This project has been developed based on the data contained in a three-year-history SQL database of a large American retailer. Due to the computational limitations of the equipment available for its development, the scope of the project has been limited to the sales forecasting of ten products belonging to a single category (food) in two different stores. However, the developed system is fully scalable to predict sales of more products, categories and stores by simply changing their respective parameters.

Approach to the main forecasting-related problems

1. Hierarchical Forecasting

More often than not, time series data follows a hierarchical aggregation structure. For example, in retail, sales for a Stock Keeping Unit (SKU) at a store can roll up to different category and subcategory hierarchies. In these cases, it must be assure that the sales estimates are in agreement when rolled up to a higher level. In these scenarios, Hierarchical Forecasting is used. It is the process of generating coherent forecasts (or reconciling incoherent forecasts) that allows individual time series to be forecasted individually while still preserving the relationships within the hierarchy.

1.1. Problems:

• There are different levels of hierarchies in the commercial catalog.
• It may be interesting to predict sales at different levels.
• Since the forecasts are probabilistic, predictions at different levels will not match exactly.

1.2. Solution:

The forecasts at all of the levels must be coherent. To achieve that, there are different reconciliation approaches to combining and breaking forecasts at different levels. The most common of these methods are as follows:

• Bottom-Up: in this method, the forecasts are carried out at the bottom-most level of the hierarchy, and then summed going up. For example, in the preceding figure, by using the bottom-up method, the time series’ for the products (level 2) are used to build forecasting models. The outputs of individual models are then summed to generate the forecast for the subcategories. For example, forecasts for ‘apples’ and ‘grapes’ are summed to get the forecasts for ‘fruits’. Finally, forecasts for all of the subcategories are summed to generate the forecasts for ‘food’ category.

• Top-down: in top-down approaches, the forecast is first generated for the top level (‘Food’ in the preceding figure) and then disaggregated down the hierarchy. Disaggregate proportions are used in conjunction with the top level forecast to generate forecasts at the bottom level of the hierarchy. There are multiple methods to generate these disaggregate proportions, such as average historical proportions, proportions of the historical averages, and forecast proportions.

• Middle-out: in this method, forecasts are first generated for all of the series at a ‘middle level’ (for example, ‘meat’, ‘backery’, ‘frozen foods’, and ‘fruits’ in the preceding figure). From these forecasts, the bottom-up approach is used to generate the aggregated forecasts for the levels above this middle level. For the levels below the middle level, a top-down approach is used.
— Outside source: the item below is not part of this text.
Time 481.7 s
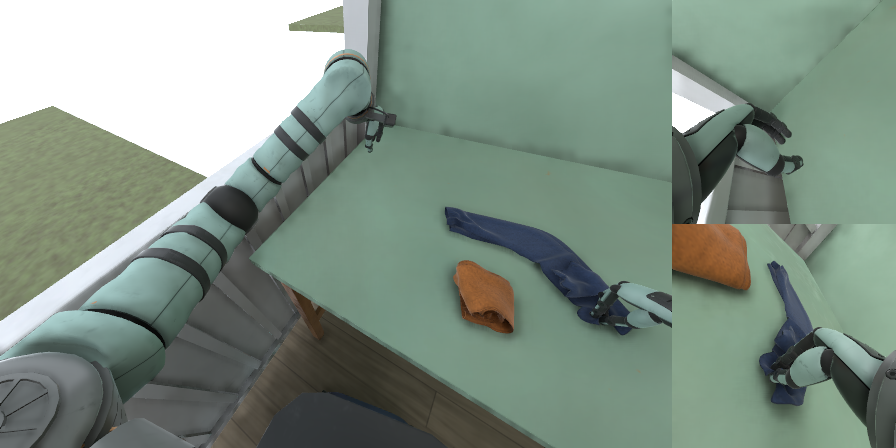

In this case, it has been decided to model at the lowest hierarchical level, i.e. at the store-product level.

2. Intermittent demand

Intermittent demand, also known as sporadic demand, comes about when a product experiences several periods of zero demand. Often in these situations, when demand occurs it is small, and sometimes highly variable in size.

2.1. Problems:

• The source of these zero values is unknown:
  • The product was in stock but no sales were made?
  • The product was not in stock and therefore could not be sold?
• This situation generates noise and difficulties that worsen the algorithm predictions.

2.2. Solutions:

• The optimal way to approach this problem is to get the inventory information in addition to the sales information, thus being able to generate stock-out features that allow the algorithms to discriminate the cause of the zero values.
• If it is not possible to obtain inventory information and/or stock-out marks, another possible approach is to model at a higher hierarchical level, especially if the products are in very low demand.
• It is also possible to create synthetic features that try to identify whether or not stock-outs have occurred.
• Employing forecasting methods based on machine learning techniques, which are less sensitive to these problems than classical approaches.
• Employing more advanced methodologies such as:
  • Croston method and derivatives.
  • ML models to predict the probability that a particular day’s sales will be zero.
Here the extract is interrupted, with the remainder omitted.